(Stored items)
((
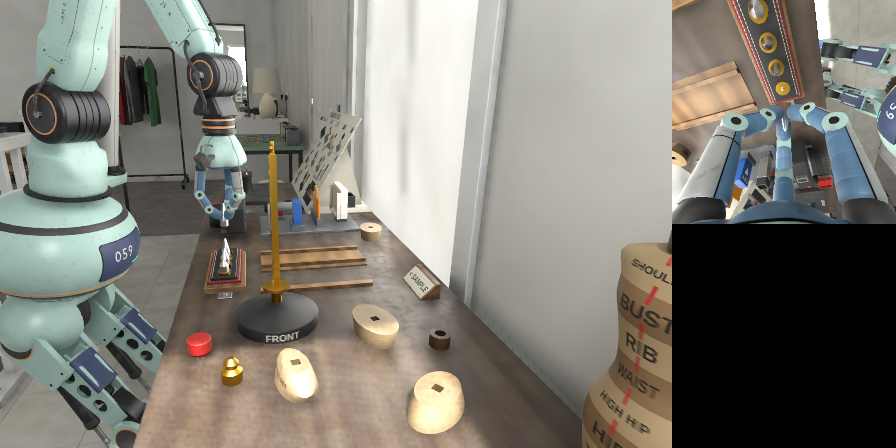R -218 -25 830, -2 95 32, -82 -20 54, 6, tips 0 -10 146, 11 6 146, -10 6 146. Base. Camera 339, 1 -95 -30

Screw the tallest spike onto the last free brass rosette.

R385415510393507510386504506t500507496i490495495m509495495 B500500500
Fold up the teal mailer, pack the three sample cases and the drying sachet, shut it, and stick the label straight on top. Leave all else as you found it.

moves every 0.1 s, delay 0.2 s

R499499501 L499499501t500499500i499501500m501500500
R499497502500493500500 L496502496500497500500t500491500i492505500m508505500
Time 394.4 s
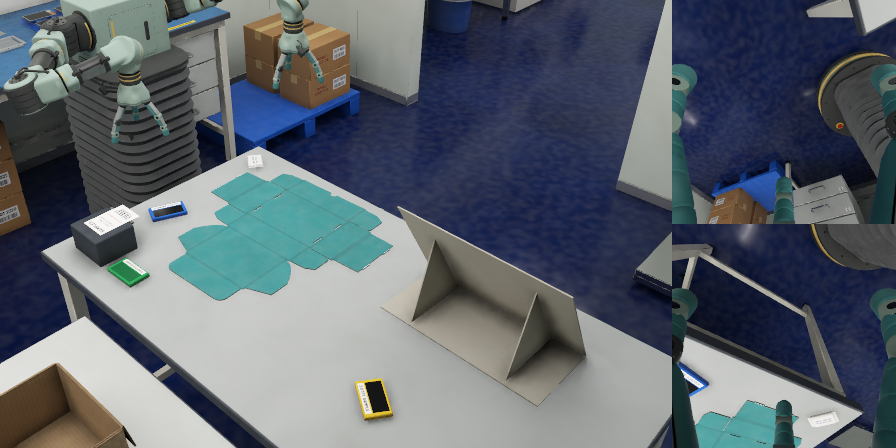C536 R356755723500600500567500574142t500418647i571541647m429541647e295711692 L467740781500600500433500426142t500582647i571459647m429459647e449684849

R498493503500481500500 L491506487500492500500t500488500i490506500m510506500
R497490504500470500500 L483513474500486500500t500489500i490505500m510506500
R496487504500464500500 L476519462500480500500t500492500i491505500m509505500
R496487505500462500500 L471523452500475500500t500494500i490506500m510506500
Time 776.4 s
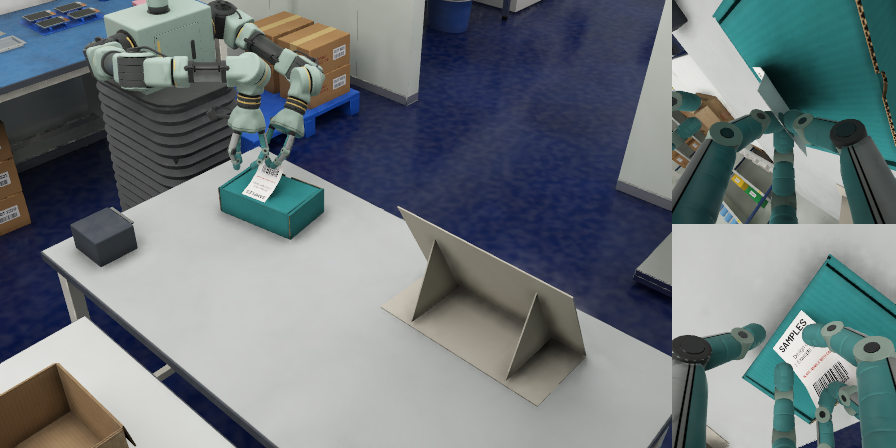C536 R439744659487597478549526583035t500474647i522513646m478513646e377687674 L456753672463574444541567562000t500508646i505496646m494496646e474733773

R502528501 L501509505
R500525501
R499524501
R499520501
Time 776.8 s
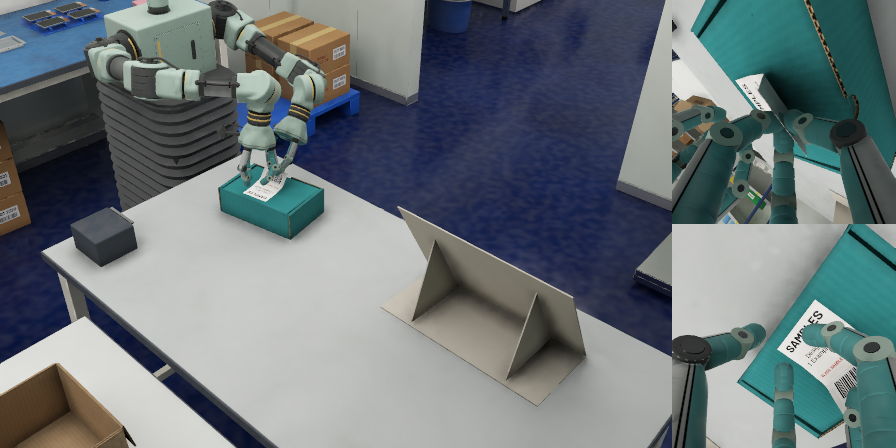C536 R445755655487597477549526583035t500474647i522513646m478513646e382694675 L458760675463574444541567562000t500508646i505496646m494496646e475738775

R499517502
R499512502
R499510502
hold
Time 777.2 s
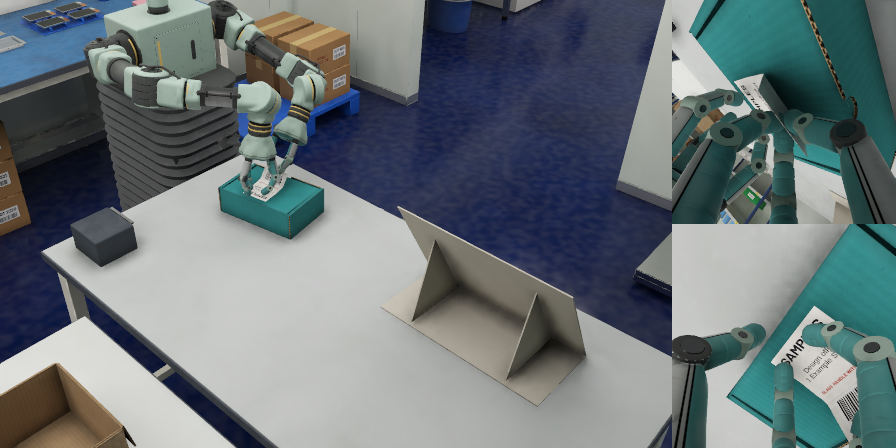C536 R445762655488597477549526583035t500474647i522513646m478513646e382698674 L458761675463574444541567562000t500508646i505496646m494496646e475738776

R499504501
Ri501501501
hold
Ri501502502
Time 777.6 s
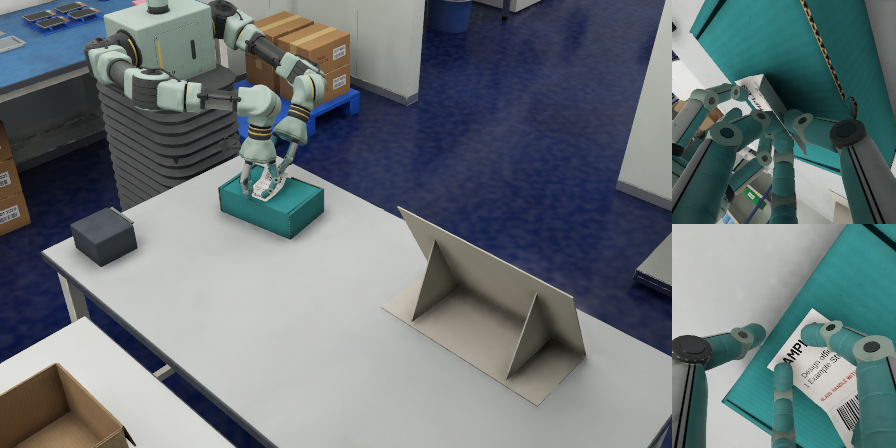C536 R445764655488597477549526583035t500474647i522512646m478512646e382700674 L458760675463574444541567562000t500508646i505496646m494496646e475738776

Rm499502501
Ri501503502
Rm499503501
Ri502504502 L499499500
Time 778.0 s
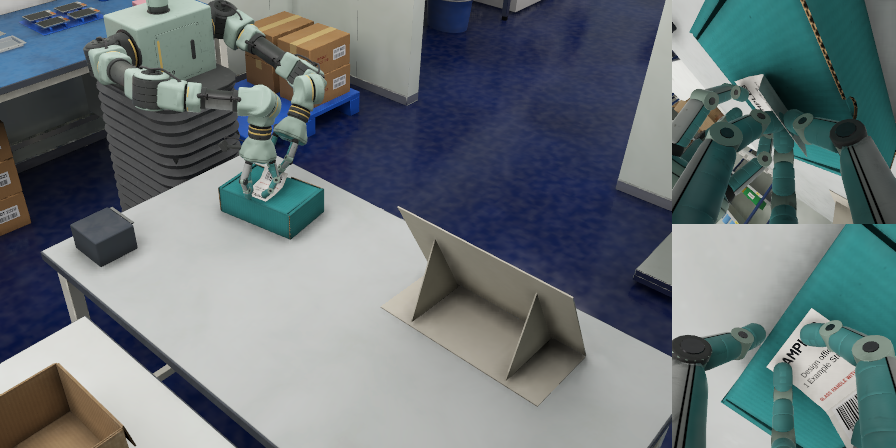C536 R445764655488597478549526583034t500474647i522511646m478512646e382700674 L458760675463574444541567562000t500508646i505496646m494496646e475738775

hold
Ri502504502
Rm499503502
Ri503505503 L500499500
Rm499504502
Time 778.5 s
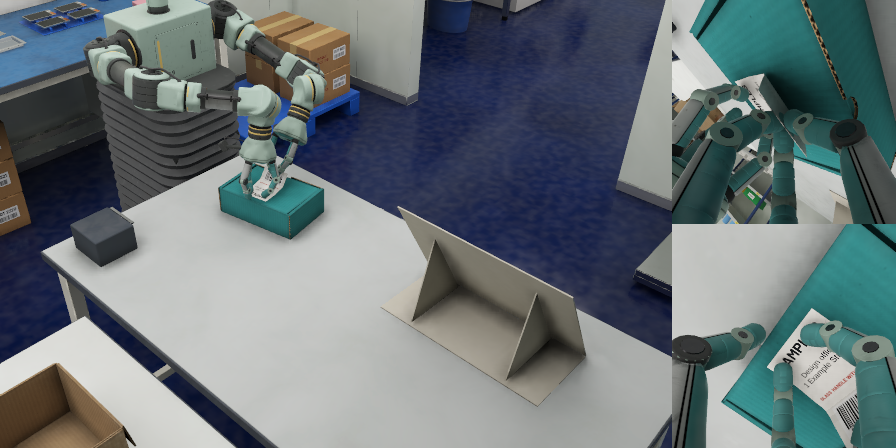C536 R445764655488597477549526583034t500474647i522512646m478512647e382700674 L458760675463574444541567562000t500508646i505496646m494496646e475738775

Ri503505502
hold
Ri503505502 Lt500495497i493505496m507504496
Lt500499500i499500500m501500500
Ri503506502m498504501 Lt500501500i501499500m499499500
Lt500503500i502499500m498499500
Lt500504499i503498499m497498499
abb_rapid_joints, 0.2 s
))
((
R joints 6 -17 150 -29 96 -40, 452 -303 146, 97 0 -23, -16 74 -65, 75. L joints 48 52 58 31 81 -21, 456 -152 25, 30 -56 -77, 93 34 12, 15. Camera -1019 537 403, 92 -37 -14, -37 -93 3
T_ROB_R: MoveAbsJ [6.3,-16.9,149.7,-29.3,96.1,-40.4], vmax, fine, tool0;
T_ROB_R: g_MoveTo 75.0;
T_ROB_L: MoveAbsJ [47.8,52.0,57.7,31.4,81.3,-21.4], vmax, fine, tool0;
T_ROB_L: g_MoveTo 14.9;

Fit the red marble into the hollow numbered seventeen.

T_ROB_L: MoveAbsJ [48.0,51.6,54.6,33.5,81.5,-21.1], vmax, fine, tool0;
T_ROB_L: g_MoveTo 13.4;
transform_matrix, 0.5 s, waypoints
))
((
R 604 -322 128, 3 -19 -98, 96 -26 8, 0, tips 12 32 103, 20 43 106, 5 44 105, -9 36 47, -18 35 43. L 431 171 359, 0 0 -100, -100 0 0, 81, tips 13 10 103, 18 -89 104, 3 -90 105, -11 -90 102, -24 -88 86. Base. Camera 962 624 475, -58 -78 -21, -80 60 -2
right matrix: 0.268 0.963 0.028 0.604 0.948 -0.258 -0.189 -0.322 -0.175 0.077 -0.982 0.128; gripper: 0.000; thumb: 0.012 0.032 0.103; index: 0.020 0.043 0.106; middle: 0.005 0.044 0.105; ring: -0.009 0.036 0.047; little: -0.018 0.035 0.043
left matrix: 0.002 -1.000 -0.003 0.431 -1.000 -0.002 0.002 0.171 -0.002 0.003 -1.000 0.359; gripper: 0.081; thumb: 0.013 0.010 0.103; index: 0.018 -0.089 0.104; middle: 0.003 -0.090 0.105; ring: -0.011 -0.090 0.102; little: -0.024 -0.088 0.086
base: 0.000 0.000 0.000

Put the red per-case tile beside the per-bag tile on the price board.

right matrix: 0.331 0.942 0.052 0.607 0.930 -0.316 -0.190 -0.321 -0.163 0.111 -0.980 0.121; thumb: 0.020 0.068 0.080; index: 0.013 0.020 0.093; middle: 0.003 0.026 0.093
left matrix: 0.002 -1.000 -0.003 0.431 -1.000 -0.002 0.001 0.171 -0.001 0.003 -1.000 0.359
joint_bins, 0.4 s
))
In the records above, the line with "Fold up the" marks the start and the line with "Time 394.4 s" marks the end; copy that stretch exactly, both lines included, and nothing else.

Fold up the teal mailer, pack the three sample cases and the drying sachet, shut it, and stick the label straight on top. Leave all else as you found it.

moves every 0.1 s, delay 0.2 s

R499499501 L499499501t500499500i499501500m501500500
R499497502500493500500 L496502496500497500500t500491500i492505500m508505500
Time 394.4 s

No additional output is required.